Я разбирала свои вещи и нашла, что мой portefeuille, capo d’ôpera (портфель, образцовое произведение [фр.
]) английского магазина, был слишком велик, и, купив себе новый, маленький, у жида на Цейле, предложила Гоголю получить мой в наследство. «Вы пишете, а в нем помещается две дести бумаги, чернильница, перья, маленький туалетный прибор и место для ваших капиталов». «Ну, все-таки посмотрим этот пресловутый portefeuille». Рассмотрев с большим вниманием, он мне сказал: «Да это просто подлец, куда мне с ним возиться». Я сказала: «Ну, так я кельнеру его подарю, а он его продаст этому же жиду, а тот всунет русскому втридорога». – «Ну нет! Кельнеру грешно дарить товар английского искусства, а вы лучше подарите его в верные руки и дайте Жуковскому: он охотник на всякую дрянь». Я так и сделала, и Жуковский унес его с благодарностью. Гоголь говорил мне: «У меня чемодан набит, и я даже намереваюсь вам сделать подарок». Тут пошли догадки. Я спросила: «Не лампа ли?» – «Вот еще что! Стану я таскать с собой лампу. Нет, мой сюрприз будет почище» – и принес мне единственную акварель Иванова. Сцена из римской жизни. Купец показывает невесте и ее матери запястье и коралловые украшения. Плотный купец в долгополом гороховом сюртуке, сзади даже отгадывается выражение его лица. Невеста опустила руки и смотрит смиренно, трастеверянин длинного роста, он выглядит глуповато, он в ботфортах с накинутым черным плащом. Писано широкой кистью и élégamment (изящно [фр.]). Кажется, он не накладывал краски для эффекту. Я подарила эту акварель Великой Княгине Марии Николаевне, она очень обрадовалась и сказала: «Это будет мой подарок Саше.
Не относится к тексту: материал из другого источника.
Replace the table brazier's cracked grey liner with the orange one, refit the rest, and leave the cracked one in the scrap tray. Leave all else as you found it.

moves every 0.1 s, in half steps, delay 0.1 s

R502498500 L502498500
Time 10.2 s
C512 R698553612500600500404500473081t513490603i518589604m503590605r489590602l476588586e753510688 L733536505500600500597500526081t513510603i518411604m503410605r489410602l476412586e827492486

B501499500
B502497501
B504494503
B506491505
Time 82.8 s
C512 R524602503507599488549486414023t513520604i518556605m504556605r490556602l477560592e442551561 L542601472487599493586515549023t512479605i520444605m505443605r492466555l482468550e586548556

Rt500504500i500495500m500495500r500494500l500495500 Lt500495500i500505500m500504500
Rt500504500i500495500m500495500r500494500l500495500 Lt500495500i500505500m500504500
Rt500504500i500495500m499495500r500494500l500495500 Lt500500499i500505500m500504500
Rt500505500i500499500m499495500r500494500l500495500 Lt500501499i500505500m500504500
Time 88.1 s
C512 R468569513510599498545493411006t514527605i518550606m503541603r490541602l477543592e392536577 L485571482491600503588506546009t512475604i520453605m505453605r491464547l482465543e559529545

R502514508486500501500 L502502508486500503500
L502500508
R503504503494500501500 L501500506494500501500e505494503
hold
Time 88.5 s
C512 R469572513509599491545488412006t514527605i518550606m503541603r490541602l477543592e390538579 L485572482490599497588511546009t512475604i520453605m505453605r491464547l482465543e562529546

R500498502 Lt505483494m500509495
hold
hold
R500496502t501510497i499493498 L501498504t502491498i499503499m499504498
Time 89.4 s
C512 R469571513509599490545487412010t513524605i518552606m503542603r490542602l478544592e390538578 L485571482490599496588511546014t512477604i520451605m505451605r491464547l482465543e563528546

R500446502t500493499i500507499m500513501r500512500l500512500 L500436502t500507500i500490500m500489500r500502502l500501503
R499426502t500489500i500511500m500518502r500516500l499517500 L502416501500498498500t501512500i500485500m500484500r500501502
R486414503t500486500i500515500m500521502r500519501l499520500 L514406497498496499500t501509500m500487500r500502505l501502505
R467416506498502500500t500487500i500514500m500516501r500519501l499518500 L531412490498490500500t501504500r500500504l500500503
У Государя есть альбом с произведениями лучших акварелистов, но эта всех лучше, и ему, главное, будет приятно, что это русская акварель». Я очень рада, что так распорядилась. У меня могла ее украсть моя дочь Ольга Николаевна: она все забирает, бережет, после не отдает. У нее ведь альбом со стихами Пушкина, Вяземского, Плетнева, графини Ростопчиной и Лермонтова. Меня в Калуге очень рассердил священник Петр Степанович, уроженец владимирский, который мне сказал: «Вас в Калуге боятся, потому что Лермонтов вам писал: „Но, молча, вы глядите строго“» и т. д.